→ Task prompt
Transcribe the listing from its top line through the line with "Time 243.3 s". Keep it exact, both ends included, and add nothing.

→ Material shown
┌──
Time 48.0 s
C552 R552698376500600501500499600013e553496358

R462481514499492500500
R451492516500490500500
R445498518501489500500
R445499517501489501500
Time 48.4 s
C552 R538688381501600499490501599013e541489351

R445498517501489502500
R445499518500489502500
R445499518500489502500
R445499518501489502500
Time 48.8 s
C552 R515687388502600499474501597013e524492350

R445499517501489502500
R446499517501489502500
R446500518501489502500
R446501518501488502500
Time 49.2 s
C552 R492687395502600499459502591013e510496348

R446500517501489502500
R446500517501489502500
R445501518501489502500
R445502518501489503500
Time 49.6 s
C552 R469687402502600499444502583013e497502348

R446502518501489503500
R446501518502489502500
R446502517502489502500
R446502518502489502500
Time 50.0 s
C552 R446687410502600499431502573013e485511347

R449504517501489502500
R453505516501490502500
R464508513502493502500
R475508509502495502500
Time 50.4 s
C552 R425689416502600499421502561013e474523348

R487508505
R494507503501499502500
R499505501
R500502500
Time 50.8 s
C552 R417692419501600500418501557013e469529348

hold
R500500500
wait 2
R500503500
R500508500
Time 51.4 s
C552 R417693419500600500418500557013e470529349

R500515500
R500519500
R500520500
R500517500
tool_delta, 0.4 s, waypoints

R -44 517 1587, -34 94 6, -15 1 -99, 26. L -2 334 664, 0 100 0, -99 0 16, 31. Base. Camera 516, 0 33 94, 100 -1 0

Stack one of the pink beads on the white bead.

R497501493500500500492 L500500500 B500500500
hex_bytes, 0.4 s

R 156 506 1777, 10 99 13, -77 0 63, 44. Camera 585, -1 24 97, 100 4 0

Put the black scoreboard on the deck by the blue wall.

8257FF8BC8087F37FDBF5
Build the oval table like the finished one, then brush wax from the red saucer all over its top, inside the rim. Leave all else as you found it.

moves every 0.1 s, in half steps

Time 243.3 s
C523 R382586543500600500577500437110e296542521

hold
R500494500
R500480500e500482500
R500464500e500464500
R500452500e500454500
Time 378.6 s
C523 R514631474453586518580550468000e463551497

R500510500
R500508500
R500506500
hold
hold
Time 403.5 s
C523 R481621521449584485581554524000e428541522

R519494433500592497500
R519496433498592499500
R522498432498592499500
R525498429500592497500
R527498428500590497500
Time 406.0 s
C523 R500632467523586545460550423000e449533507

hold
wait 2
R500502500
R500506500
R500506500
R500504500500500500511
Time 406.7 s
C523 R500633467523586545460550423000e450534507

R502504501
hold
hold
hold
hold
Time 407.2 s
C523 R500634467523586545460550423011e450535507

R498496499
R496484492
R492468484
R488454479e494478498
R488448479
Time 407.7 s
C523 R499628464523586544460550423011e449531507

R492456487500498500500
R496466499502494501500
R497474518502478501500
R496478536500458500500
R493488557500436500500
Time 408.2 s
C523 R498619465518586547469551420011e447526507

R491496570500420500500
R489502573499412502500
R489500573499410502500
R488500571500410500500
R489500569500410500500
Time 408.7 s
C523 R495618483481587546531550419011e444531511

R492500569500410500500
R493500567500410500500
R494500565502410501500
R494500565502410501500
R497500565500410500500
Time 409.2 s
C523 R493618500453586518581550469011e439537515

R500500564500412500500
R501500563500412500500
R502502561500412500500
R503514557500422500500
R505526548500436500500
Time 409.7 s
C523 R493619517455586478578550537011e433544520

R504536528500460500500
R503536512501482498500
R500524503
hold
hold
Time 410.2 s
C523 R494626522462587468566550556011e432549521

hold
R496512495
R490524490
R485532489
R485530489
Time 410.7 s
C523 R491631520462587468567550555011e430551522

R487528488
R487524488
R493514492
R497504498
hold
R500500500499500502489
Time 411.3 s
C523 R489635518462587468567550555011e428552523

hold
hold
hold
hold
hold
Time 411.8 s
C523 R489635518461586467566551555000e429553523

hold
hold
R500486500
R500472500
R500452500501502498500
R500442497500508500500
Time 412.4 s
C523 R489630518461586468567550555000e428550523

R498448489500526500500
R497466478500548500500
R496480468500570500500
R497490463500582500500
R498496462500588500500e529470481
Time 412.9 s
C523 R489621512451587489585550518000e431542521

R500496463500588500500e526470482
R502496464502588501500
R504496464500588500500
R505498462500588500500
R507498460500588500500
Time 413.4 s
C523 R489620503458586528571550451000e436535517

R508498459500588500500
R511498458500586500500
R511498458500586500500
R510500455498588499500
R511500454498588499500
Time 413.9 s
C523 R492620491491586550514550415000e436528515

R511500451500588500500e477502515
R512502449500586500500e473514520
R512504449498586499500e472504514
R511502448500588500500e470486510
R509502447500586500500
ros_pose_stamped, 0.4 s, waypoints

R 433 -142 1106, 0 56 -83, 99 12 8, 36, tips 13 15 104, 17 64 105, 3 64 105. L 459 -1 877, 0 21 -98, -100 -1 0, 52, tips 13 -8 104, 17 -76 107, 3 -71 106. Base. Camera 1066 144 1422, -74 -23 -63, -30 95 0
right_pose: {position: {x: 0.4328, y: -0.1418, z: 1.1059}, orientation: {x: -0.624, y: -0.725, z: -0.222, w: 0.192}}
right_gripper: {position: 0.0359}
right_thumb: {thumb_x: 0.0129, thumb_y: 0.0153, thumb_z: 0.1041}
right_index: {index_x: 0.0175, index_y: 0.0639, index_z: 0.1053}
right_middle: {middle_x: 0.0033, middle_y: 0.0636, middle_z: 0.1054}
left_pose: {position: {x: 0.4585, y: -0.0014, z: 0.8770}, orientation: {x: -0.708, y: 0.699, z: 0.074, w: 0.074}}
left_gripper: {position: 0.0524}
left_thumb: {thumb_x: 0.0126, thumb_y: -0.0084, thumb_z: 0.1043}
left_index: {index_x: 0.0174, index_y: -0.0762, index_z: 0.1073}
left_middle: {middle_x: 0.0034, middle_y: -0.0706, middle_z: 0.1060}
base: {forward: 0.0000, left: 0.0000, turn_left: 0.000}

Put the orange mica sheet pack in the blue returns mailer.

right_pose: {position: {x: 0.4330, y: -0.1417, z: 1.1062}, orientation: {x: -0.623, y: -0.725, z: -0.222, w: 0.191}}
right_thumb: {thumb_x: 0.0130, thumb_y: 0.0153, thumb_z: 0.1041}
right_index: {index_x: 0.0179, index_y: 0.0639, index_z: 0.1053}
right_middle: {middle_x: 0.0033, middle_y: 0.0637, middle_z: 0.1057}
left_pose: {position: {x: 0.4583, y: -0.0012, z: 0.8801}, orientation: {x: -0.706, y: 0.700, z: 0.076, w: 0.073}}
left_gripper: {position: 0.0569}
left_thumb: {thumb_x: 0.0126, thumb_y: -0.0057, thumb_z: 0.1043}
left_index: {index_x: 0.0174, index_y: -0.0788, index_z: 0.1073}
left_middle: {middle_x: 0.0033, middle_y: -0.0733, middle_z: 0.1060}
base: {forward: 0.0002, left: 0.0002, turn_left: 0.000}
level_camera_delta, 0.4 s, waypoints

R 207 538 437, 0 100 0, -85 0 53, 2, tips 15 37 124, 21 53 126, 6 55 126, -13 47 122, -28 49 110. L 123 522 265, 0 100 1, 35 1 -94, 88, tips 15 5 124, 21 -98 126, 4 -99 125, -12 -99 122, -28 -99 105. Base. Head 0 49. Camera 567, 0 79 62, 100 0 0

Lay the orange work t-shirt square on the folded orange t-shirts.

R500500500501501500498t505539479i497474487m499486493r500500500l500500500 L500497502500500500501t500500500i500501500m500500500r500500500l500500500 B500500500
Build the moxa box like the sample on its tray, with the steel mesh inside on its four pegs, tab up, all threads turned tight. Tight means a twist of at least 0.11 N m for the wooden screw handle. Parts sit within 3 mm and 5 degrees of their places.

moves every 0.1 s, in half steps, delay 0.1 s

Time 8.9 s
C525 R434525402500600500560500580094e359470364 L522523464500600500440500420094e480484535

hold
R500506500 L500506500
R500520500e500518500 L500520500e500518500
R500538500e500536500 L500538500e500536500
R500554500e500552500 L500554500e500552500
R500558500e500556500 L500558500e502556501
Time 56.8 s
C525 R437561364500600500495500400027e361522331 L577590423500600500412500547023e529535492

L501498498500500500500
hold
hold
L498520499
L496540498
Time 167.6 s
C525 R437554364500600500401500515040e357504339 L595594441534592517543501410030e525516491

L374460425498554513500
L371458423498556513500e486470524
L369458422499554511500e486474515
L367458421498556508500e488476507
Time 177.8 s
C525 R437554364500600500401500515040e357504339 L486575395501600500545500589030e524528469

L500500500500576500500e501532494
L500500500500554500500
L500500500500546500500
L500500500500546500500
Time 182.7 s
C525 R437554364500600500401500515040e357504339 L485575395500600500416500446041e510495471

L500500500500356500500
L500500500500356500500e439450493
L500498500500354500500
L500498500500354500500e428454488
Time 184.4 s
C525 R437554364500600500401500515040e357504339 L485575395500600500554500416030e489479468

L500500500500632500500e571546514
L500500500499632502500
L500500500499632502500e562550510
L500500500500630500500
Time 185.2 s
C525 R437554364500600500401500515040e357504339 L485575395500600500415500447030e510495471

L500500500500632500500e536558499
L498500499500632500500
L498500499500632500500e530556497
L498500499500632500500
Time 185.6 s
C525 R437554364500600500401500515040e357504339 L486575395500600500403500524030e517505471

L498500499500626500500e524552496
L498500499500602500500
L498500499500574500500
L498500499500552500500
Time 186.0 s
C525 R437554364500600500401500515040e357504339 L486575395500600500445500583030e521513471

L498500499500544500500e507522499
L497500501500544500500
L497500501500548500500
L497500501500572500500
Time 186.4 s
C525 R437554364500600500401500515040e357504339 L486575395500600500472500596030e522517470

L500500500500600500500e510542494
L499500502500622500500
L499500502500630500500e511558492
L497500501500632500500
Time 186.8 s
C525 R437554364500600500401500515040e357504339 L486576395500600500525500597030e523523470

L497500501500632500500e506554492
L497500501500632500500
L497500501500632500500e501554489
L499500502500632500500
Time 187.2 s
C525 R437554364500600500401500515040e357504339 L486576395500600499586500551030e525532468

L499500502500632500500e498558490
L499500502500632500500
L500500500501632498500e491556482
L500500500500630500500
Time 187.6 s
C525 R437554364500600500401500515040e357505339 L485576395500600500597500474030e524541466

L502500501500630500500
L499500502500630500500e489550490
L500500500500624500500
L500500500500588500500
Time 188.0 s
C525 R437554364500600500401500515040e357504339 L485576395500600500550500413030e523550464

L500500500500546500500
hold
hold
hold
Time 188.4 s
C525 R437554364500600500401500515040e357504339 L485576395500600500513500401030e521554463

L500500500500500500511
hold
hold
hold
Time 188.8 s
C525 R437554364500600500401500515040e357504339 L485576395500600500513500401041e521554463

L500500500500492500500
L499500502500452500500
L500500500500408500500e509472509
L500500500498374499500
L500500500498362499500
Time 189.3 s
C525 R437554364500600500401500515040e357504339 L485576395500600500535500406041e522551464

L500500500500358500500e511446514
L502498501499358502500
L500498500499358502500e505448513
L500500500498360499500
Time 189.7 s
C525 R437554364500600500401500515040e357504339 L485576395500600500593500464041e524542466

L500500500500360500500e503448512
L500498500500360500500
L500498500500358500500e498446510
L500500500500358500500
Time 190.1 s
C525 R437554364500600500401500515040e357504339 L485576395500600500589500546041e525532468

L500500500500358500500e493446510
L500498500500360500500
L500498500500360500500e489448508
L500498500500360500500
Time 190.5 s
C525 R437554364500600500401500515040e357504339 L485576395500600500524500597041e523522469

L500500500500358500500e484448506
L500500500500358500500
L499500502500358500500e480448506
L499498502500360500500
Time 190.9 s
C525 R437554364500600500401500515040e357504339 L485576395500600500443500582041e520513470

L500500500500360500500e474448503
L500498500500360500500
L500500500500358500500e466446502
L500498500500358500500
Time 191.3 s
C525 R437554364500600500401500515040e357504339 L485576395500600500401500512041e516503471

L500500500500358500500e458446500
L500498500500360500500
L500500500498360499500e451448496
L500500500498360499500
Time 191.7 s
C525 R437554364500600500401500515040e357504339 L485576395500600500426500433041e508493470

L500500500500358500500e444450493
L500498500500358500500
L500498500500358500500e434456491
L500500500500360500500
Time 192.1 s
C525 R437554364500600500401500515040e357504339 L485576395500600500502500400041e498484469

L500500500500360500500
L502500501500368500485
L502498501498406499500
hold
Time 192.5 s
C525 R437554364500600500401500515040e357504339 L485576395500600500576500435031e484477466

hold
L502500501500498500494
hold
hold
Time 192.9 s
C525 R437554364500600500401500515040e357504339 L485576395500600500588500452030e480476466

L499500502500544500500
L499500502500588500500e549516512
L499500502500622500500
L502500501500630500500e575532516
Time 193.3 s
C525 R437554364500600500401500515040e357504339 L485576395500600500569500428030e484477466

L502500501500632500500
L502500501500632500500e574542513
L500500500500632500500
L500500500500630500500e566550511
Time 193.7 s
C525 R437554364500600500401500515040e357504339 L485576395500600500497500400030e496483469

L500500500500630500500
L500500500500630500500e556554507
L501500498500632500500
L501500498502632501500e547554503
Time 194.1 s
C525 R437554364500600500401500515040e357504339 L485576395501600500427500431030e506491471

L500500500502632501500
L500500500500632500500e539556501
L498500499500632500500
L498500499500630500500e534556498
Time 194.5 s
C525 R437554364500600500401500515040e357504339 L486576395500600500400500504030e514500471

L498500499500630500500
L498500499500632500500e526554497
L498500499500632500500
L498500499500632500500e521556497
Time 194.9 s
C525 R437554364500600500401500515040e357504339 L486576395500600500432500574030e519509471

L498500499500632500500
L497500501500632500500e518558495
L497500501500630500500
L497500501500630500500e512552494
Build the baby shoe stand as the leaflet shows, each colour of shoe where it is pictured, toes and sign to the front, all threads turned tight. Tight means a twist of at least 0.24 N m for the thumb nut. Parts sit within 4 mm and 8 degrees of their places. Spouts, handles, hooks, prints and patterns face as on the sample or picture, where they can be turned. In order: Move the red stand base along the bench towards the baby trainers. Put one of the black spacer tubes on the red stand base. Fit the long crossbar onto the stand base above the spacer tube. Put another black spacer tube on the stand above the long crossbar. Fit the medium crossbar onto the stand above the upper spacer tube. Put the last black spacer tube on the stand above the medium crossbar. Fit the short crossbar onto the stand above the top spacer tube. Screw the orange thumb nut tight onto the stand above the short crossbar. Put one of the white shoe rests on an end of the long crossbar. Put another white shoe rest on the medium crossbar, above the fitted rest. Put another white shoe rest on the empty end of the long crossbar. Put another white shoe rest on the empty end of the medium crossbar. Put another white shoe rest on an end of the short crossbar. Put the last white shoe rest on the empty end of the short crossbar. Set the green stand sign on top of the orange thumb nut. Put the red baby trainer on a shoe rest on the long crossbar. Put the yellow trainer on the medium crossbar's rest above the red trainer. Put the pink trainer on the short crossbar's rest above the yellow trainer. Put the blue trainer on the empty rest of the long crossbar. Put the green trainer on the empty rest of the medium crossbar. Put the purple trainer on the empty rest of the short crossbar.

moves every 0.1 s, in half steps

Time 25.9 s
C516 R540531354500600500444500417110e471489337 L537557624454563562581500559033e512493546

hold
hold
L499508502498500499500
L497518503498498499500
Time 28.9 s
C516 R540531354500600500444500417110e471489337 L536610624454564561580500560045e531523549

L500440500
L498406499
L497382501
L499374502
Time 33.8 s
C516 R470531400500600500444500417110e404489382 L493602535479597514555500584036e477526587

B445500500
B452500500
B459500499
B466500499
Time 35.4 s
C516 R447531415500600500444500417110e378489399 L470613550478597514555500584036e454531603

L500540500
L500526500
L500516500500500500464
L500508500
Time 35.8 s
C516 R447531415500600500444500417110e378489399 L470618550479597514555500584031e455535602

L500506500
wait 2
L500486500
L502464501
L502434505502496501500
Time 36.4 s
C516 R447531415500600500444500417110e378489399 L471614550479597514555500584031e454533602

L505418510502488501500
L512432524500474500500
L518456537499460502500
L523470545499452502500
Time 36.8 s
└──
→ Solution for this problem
Time 48.0 s
C552 R552698376500600501500499600013e553496358

R462481514499492500500
R451492516500490500500
R445498518501489500500
R445499517501489501500
Time 48.4 s
C552 R538688381501600499490501599013e541489351

R445498517501489502500
R445499518500489502500
R445499518500489502500
R445499518501489502500
Time 48.8 s
C552 R515687388502600499474501597013e524492350

R445499517501489502500
R446499517501489502500
R446500518501489502500
R446501518501488502500
Time 49.2 s
C552 R492687395502600499459502591013e510496348

R446500517501489502500
R446500517501489502500
R445501518501489502500
R445502518501489503500
Time 49.6 s
C552 R469687402502600499444502583013e497502348

R446502518501489503500
R446501518502489502500
R446502517502489502500
R446502518502489502500
Time 50.0 s
C552 R446687410502600499431502573013e485511347

R449504517501489502500
R453505516501490502500
R464508513502493502500
R475508509502495502500
Time 50.4 s
C552 R425689416502600499421502561013e474523348

R487508505
R494507503501499502500
R499505501
R500502500
Time 50.8 s
C552 R417692419501600500418501557013e469529348

hold
R500500500
wait 2
R500503500
R500508500
Time 51.4 s
C552 R417693419500600500418500557013e470529349

R500515500
R500519500
R500520500
R500517500
tool_delta, 0.4 s, waypoints

R -44 517 1587, -34 94 6, -15 1 -99, 26. L -2 334 664, 0 100 0, -99 0 16, 31. Base. Camera 516, 0 33 94, 100 -1 0

Stack one of the pink beads on the white bead.

R497501493500500500492 L500500500 B500500500
hex_bytes, 0.4 s

R 156 506 1777, 10 99 13, -77 0 63, 44. Camera 585, -1 24 97, 100 4 0

Put the black scoreboard on the deck by the blue wall.

8257FF8BC8087F37FDBF5
Build the oval table like the finished one, then brush wax from the red saucer all over its top, inside the rim. Leave all else as you found it.

moves every 0.1 s, in half steps

Time 243.3 s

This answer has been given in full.